Furthermore, it is necessary to remind people through media that reducing poverty results in less dangerous and costly criminality, and more productive workers and citizens; in other words, the rich amply benefit by helping the poor. The media is the most effective means about poverty, and through them, the attitudes of government policy and law makers who fund welfare projects.
So to solutions for reducing the high poverty, welfare reformers prefer to change the behavior of poor rather than give more resources to poor. So it is very important we should advocate the tax reduction for poor, "which disproportionately helps affluent families. Such support would enable the poor family to go out and find a work.

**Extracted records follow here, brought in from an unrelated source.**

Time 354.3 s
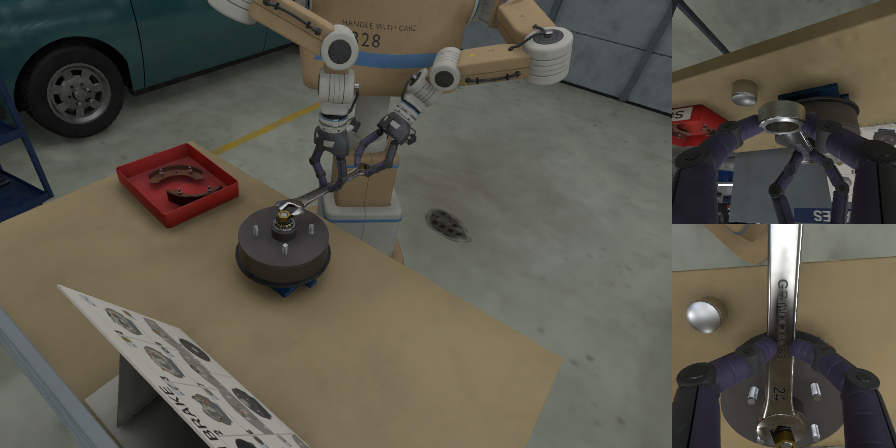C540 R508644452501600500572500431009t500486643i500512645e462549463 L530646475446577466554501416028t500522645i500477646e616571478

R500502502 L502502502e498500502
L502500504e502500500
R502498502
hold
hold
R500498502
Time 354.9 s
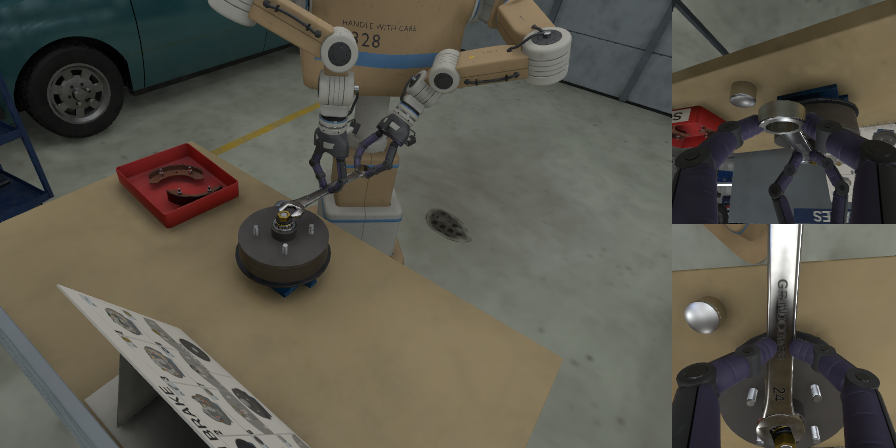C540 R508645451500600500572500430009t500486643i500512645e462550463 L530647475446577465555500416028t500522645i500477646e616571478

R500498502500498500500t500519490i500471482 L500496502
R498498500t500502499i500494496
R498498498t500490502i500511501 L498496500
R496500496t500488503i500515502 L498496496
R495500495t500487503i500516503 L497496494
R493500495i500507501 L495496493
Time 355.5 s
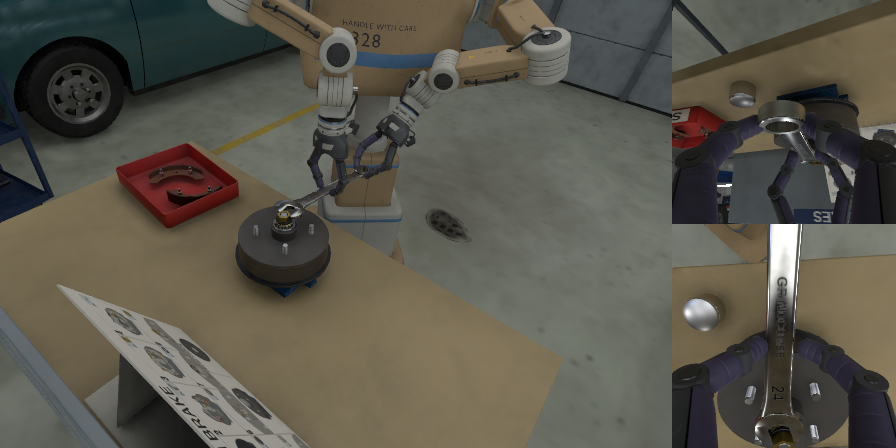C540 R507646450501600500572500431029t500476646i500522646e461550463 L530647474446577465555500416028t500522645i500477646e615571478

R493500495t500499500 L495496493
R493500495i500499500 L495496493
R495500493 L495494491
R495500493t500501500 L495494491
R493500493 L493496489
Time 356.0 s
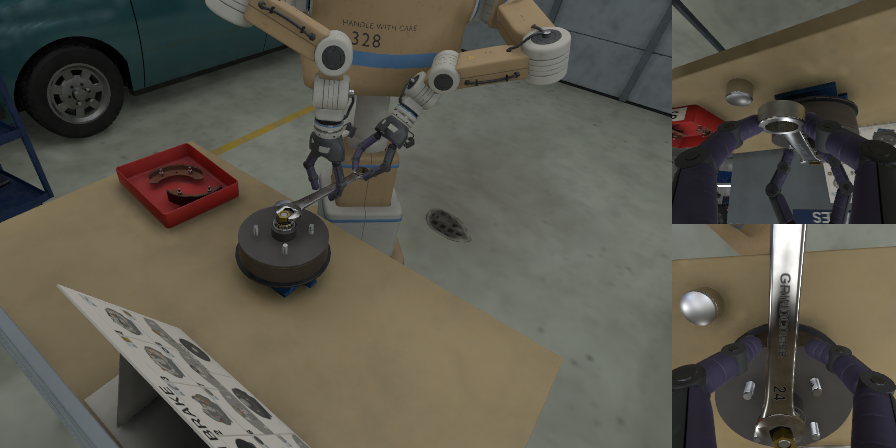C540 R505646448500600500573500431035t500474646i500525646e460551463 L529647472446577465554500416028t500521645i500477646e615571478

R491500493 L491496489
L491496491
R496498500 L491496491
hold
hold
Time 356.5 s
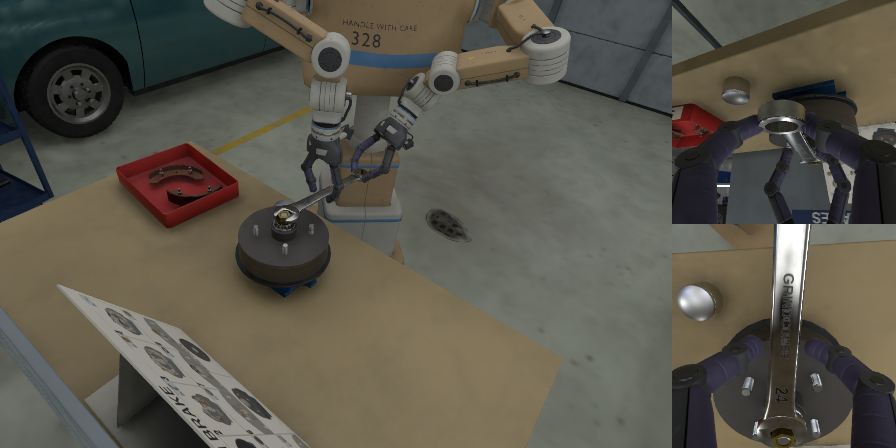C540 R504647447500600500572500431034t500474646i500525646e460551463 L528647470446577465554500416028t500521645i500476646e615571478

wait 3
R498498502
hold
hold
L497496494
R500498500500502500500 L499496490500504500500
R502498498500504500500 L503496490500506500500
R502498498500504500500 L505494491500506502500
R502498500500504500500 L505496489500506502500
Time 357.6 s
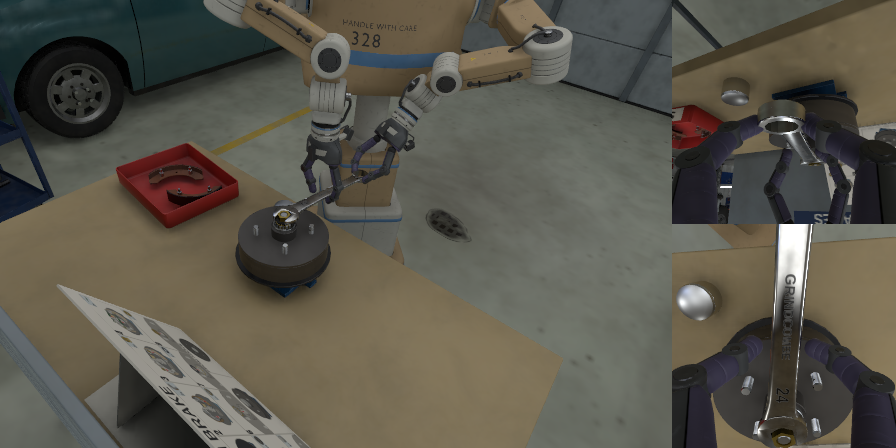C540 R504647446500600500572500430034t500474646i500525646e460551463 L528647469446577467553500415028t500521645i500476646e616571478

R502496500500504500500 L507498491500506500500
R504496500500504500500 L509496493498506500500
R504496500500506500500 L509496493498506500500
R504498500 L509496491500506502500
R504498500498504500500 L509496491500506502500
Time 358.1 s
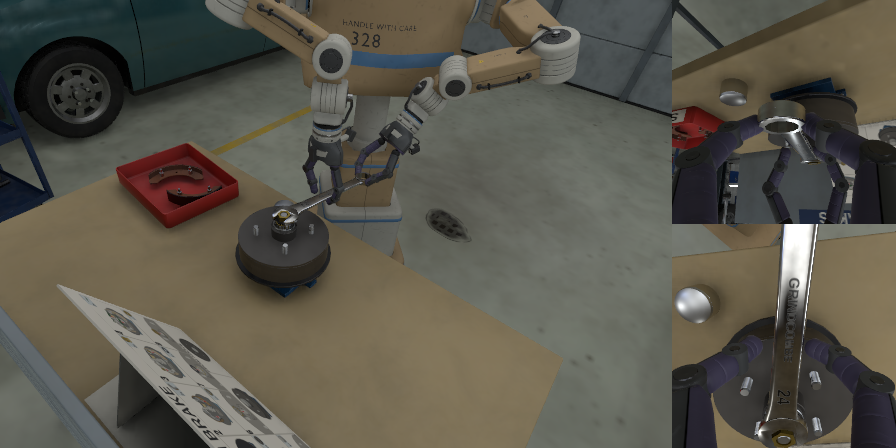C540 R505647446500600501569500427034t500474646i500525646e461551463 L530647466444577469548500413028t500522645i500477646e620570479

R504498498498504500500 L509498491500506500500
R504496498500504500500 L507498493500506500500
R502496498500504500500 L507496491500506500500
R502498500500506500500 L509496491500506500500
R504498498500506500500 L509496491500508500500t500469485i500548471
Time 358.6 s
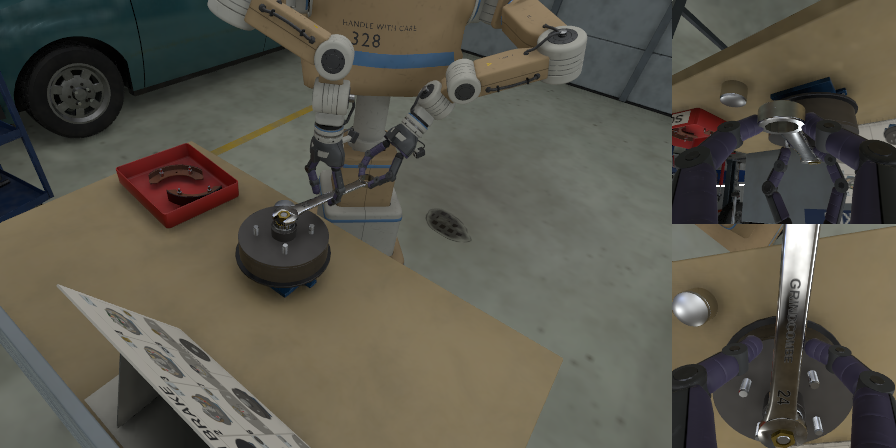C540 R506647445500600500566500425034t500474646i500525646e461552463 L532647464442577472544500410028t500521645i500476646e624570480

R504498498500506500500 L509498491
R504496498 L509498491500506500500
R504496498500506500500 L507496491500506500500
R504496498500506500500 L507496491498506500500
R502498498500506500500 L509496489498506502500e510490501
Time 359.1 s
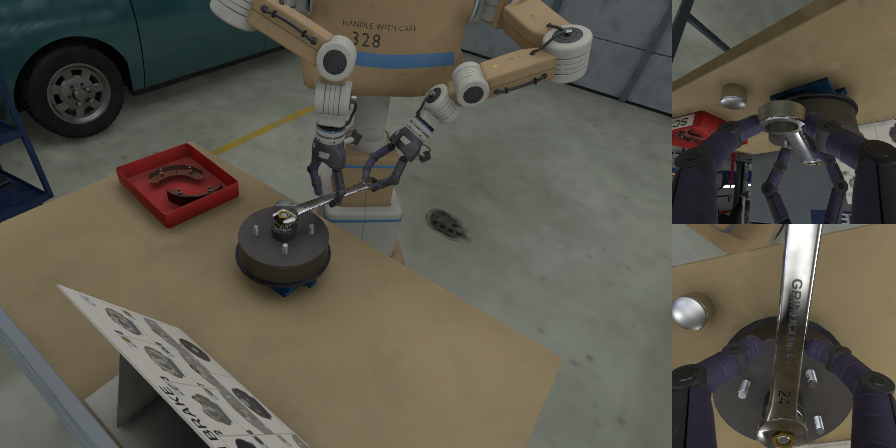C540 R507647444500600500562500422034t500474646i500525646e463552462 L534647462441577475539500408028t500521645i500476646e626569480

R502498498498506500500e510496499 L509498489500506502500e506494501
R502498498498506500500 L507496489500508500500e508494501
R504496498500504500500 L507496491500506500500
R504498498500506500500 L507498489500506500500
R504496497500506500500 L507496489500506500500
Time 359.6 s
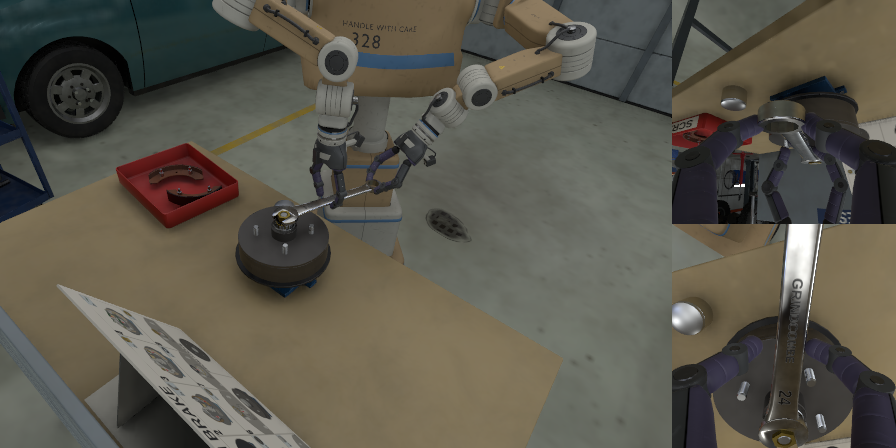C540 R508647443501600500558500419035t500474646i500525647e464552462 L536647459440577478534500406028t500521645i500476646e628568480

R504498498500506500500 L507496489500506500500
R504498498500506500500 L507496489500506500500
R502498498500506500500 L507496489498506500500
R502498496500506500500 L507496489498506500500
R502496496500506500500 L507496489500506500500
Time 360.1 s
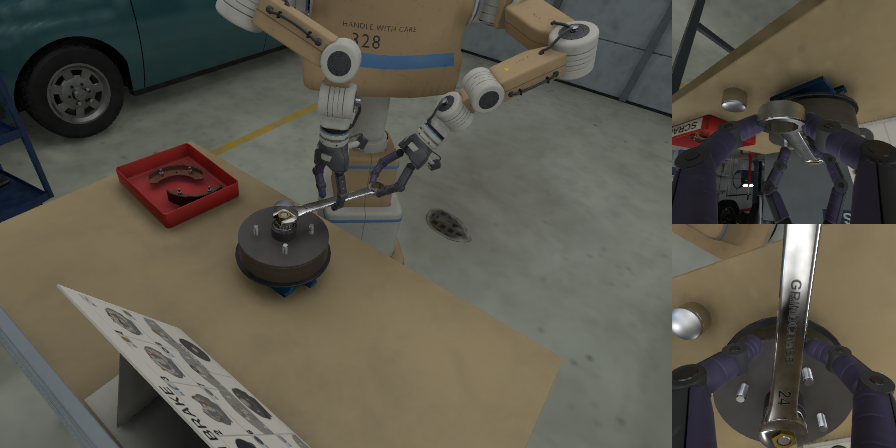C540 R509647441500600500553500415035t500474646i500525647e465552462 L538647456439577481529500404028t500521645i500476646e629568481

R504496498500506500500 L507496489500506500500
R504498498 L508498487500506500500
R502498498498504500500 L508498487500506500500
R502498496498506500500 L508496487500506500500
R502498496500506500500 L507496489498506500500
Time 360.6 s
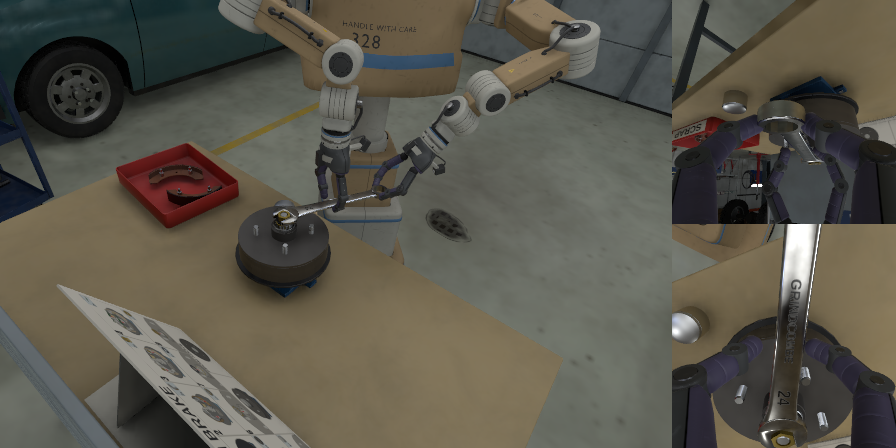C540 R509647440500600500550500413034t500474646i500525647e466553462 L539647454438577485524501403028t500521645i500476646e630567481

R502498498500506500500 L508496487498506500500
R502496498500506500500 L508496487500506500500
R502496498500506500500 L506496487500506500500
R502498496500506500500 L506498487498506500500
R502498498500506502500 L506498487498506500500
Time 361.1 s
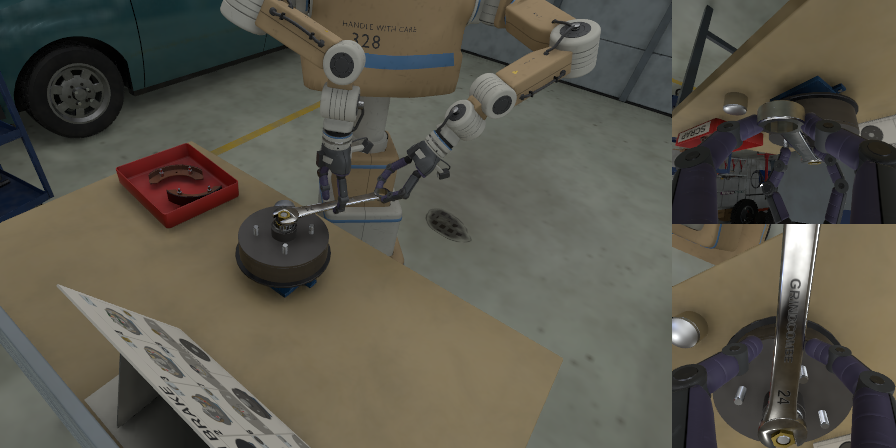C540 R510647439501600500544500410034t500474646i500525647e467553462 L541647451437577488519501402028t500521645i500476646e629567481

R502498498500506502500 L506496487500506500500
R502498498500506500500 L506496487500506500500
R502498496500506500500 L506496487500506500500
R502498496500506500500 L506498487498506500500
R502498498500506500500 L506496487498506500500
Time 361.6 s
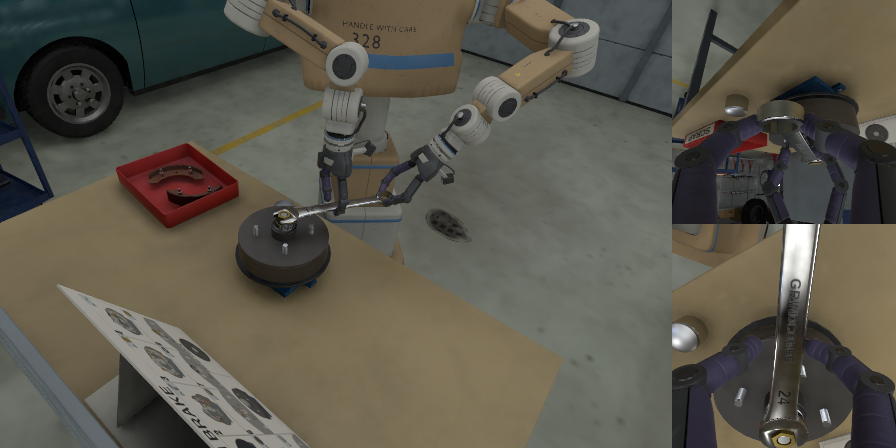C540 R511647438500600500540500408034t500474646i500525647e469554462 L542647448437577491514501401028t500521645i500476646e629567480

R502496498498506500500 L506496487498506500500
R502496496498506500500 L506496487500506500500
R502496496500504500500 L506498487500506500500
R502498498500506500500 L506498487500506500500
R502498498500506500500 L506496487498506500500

Poverty means living with inadequate amounts of food, clothing, shelter, medicine and medical care. Still more people from developing countries are falling into deep poverty where incomes are only one-half of the poverty income level. Lifts a far smaller proportion of low-income families out of poverty in comparison to other nations. The poverty also is based on outdated family spending and homemaking patterns. It assumes the family will buy daily.
Other causes of high poverty, are the failure of wages of younger workers without a college education to keep up with inflation, the rising number of families headed by single mothers, the low income levels of poor families, the failure of absent family to provide supplementary income. So effects of poverty; for example, lack of food, family stress, less learning, crime, poor housing, bad health, and so on.
The poor, therefore, are poor relative to the rich in that specific country. In other words, it is an arbitrary relative measure. Compared to the numbers of poor in the world a century ago, ignoring the ups and downs of intervening business cycles. But I believe poverty are constantly shifting with person, time, place, and circumstance. Another important aspect of poverty solutions that we should prefer to ignore are the costs associated with social programs.
An estimate of the cost-benefit ratios of various poverty reducing plans and policies is convincing people to bear it. Even, In the early century, much time, effort, and money were spent reducing poverty in the World by restricting child labor, improving food and drug safety, establishing medical clinics, mandating compulsory school attendance, providing free school lunches, increasing minimum wages, and more.
So I think media is always needed for leading the social movement because strong media is the foundation of development and creation of a just and equitable society. Media should rally for bigger social transformation and stability through social concentration, and to bring about social reforms. Media also can help bring about drastic and conceptual changes. So, media have to be trained in the skills they will need to organize poverty reduction program, action, including public speaking, managing people, preparing effective appeals for support, and identifying and neutralizing informants.
Media also can be organized by external actors such as NGOs, regional or international organizations and understanding.